In the economic policy outlined by the current Labour leadership, there are signs that these outdated models are at last being discarded, with McDonnell’s view of wealth-creation seemingly a world away from Dragons’ fetishisation of the world-conquering entrepreneur. But there is a final cautionary lesson to be taken from the moribund “great man” theory of history peddled by Byrne. It should always be borne in mind that the leftward turn in the Labour Party is not embodied in Corbyn (or McDonnell) but in the mass movement which has enabled and sustained their leadership, and in a larger reaction against the material conditions of austerity. If perhaps understandable in the face of relentless personalised attacks from the right, the frustrating tendency among some on the left to treat Corbyn and the movement as synonymous – the “absolute boy” theory of history – both fails to properly understand where this left shift has come from, and does a disservice to the hundreds of thousands of members and supporters who have done so much to facilitate it over the past two and a half years.

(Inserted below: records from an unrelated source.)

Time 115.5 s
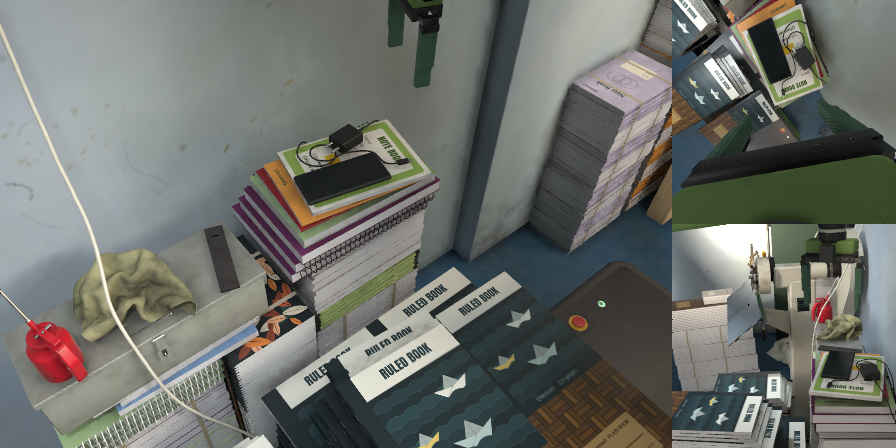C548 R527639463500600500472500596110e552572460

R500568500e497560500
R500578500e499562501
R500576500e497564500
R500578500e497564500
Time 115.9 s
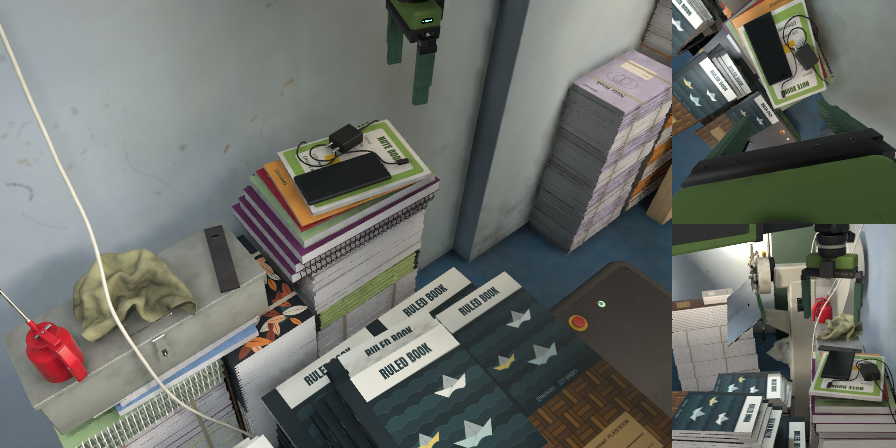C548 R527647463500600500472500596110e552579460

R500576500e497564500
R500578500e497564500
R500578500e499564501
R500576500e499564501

Theories of history which invest great leaders alone with the power to change the world are in their essence reactionary and should be avoided at all costs. Likewise, if the leftward turn in the Labour Party is to begin and end with Jeremy Corbyn, then it will be an opportunity catastrophically wasted for a genuine and lasting challenge to the UK’s neoliberal hegemony. Notwithstanding the attitudes of some on the “euphoro-Corbynist” left since last summer, this is a project which is far from complete or irreversible. It will require work in and beyond Westminster, patient organisation and, crucially, planning beyond the current Labour leadership for a history that is in our own hands.


  1. Maurice Dobb, On Economic Theory and Socialism: Collected Papers (London: Routledge & Kegan Paul, 1955), 3-15.